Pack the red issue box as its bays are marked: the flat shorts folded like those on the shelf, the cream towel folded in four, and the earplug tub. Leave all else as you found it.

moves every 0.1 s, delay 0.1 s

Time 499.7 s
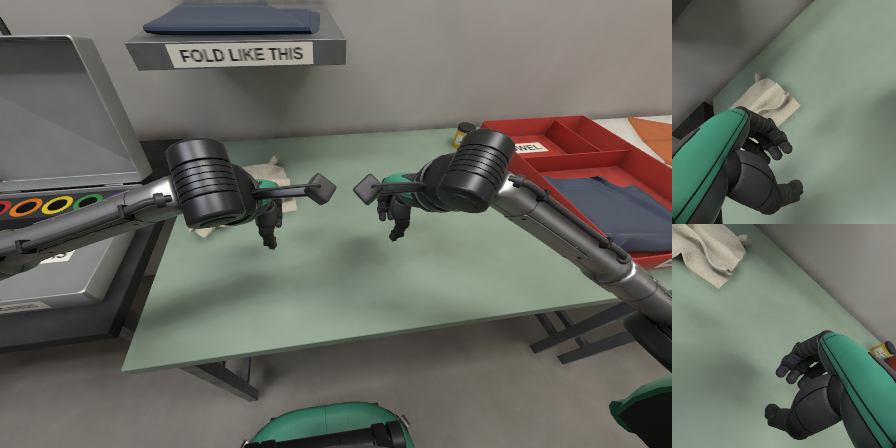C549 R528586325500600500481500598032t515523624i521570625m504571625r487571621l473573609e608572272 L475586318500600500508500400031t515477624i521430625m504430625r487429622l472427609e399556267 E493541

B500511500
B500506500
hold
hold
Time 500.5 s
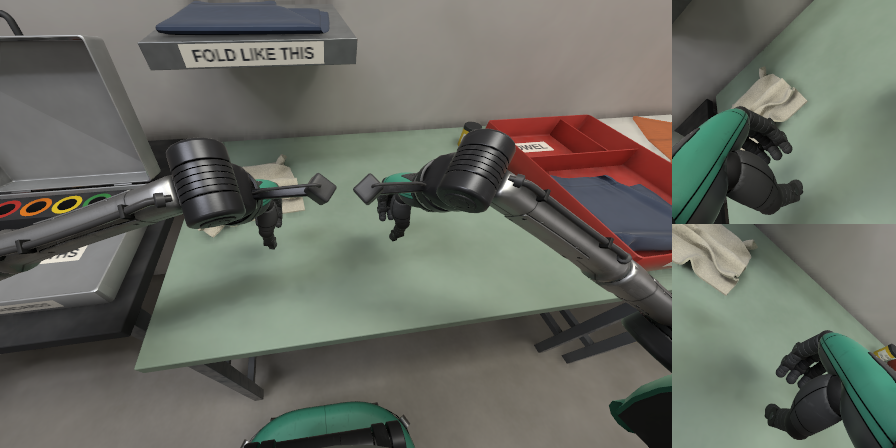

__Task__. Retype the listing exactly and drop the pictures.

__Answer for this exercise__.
Pack the red issue box as its bays are marked: the flat shorts folded like those on the shelf, the cream towel folded in four, and the earplug tub. Leave all else as you found it.

moves every 0.1 s, delay 0.1 s

Time 499.7 s
C549 R528586325500600500481500598032t515523624i521570625m504571625r487571621l473573609e608572272 L475586318500600500508500400031t515477624i521430625m504430625r487429622l472427609e399556267 E493541

B500511500
B500506500
hold
hold
Time 500.5 s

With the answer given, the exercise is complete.